Generating of merge request (diff) comments based on output of CI builds
Problem
Currently GitLab uses Danger as an addition to our various linters and test suite. Danger is mostly used to remind authors to take certain steps based on the changes, such as adding a changelog entry.
A problem that Danger suffers from, or really any other solution that uses the API to "push" data into an MR, is that these solutions won't work for forks. To communicate with the API we need a token, and we can expose these in one of two ways:
- Using secret variables, meaning they are not available for forks.
- Including them directly in the CI YAML. This means they can (and are guaranteed to) be abused.
A third option would be to come up with some kind of complicated system where CI build tokens can be used, but only to submit comments on MRs. This is such a specific use case that I don't think this would be very useful.
There are also some problems specific to Danger, such as testing being painful, and it integrating less well with editors (due to it using its own file names no editor recognises by default).
Proposal
Instead of trying to make Danger work for forks, I propose a more generic solution. Whenever a build runs and produces an artifact (e.g. comments.json
), GitLab will process this artifacts file. The contents of this file will then be used to produce merge request (diff) comments, if there is an associated MR for the build/pipeline. This would be similar to other features such as SAST.
The file would just be JSON, containing an array of objects in (roughly) the following format:
[
{
"type": "note",
"note": "This is a regular note",
"discussion": false
},
{
"type": "note",
"note": "This is a discussion note",
"discussion": true
},
{
"type": "diff_note",
"note": "This is a note on a diff",
"file": "app/models/user.rb",
"line": 14
}
]
Supporting discussion notes is deliberate. Combined with requiring all discussions to be resolved before a merge, this allows us to create what essentially are MR todos. It also allows developers to discuss the comment, without having to worry about unrelated comments getting interleaved.

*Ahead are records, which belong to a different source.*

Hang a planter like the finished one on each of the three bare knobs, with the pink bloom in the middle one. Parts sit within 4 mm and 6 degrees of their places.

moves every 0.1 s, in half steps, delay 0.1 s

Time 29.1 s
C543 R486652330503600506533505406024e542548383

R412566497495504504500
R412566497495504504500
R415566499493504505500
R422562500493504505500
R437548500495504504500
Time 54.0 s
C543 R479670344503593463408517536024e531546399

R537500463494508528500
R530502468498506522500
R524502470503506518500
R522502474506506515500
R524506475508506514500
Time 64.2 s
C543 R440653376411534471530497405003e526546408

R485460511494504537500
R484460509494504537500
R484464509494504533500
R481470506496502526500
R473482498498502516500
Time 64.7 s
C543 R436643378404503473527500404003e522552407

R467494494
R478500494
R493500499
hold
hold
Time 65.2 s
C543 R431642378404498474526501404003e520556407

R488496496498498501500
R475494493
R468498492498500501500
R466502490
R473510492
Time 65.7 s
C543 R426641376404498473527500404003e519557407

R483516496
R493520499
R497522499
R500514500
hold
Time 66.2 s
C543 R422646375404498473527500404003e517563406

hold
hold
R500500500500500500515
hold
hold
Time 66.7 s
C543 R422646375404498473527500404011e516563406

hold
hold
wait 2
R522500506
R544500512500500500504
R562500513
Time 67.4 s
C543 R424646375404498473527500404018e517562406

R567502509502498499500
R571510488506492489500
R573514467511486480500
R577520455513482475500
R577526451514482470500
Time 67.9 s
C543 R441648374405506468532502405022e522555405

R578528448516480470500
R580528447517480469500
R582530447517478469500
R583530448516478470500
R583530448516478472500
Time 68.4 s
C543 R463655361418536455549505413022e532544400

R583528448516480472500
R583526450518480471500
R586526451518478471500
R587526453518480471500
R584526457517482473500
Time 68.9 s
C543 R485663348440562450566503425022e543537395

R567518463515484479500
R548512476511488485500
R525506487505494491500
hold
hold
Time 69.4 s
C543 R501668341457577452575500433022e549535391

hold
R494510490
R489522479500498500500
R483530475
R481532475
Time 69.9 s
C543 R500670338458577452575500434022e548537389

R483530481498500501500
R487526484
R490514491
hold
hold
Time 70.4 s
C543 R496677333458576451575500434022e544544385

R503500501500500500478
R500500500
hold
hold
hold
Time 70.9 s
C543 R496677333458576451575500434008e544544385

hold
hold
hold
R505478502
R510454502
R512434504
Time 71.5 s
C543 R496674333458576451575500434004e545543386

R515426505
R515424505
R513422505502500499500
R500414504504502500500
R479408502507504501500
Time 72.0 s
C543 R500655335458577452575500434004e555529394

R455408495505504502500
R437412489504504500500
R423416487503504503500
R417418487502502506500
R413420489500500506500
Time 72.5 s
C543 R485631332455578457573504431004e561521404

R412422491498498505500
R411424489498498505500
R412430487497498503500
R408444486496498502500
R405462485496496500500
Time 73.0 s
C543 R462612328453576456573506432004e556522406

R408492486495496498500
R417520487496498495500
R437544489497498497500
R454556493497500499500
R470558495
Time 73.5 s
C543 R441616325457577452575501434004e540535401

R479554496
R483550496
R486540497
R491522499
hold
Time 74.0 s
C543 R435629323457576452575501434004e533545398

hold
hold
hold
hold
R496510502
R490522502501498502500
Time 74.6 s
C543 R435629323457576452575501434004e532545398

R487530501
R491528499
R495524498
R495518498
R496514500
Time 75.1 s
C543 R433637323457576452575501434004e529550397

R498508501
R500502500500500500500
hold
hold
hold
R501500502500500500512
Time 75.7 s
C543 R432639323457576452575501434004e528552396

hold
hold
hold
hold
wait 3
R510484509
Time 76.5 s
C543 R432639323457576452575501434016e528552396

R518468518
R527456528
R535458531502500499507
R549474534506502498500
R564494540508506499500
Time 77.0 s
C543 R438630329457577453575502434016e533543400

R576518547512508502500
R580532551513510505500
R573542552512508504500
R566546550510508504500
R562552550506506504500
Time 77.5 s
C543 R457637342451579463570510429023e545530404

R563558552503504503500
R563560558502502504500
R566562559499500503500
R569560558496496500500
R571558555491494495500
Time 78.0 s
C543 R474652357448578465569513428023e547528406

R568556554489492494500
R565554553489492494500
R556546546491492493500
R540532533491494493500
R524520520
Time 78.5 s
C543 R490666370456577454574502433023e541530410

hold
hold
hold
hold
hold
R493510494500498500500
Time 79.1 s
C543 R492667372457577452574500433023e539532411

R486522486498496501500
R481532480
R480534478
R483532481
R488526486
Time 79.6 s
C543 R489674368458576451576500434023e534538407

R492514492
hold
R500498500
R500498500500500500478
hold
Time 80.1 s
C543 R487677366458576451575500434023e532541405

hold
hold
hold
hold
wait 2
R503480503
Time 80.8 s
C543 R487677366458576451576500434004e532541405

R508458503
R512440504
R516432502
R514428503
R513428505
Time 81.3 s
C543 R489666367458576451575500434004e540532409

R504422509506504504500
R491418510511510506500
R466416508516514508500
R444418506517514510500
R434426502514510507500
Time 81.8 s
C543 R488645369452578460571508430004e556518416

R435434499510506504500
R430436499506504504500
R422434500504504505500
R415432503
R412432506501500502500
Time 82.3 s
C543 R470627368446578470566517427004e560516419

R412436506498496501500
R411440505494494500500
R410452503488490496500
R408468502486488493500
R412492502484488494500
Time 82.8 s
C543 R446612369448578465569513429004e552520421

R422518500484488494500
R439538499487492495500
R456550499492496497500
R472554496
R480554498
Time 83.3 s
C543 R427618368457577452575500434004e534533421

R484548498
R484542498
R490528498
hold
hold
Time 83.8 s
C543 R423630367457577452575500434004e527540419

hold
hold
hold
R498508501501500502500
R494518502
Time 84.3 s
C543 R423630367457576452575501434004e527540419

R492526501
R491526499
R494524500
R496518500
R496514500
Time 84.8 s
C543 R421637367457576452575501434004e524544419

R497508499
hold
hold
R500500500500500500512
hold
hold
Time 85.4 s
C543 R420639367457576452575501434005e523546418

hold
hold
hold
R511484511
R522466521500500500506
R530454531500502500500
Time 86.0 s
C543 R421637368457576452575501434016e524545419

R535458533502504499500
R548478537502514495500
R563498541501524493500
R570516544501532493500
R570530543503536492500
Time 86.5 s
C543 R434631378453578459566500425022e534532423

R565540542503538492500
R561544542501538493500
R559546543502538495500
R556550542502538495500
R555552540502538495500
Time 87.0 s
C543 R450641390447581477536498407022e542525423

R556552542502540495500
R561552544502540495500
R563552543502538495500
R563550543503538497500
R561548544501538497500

The user associated with these notes would be a built-in system user, much like the ghost user we already have. This system user would be created using a migration for existing installations, or on the fly when it is used for the first time, again similar to the ghost user. The name would be "System user", and the avatar would be the GitLab logo. Since you can't manage the user profile (except using a Rails console), this probably requires some sort of if user.system?
check whenever we generate avatars.
We can't use real users, as letting people configure this could lead to abuse (e.g. I could set Linus Torvalds as the user). Building some kind of confirmation system for this would be complex.
Parsing of the comments file is ideally done asynchronously using Sidekiq. The job for this would just be given the build ID, and maybe the MR ID (if we can't infer this based on the build). This allows us to process large files without blocking CI.
With this setup, we'd replace Danger with one or more CI builds that perform the work Danger currently does. This allows us to run it for forks, and automatically fail the builds if certain requirements are not met (e.g. a changelog is missing), making it a little bit harder to ignore these failures. It also allows customers to use this, with any programming language of choice.
Drawbacks
We have to essentially reinvent part of Danger, then replace our Danger integration with this new setup.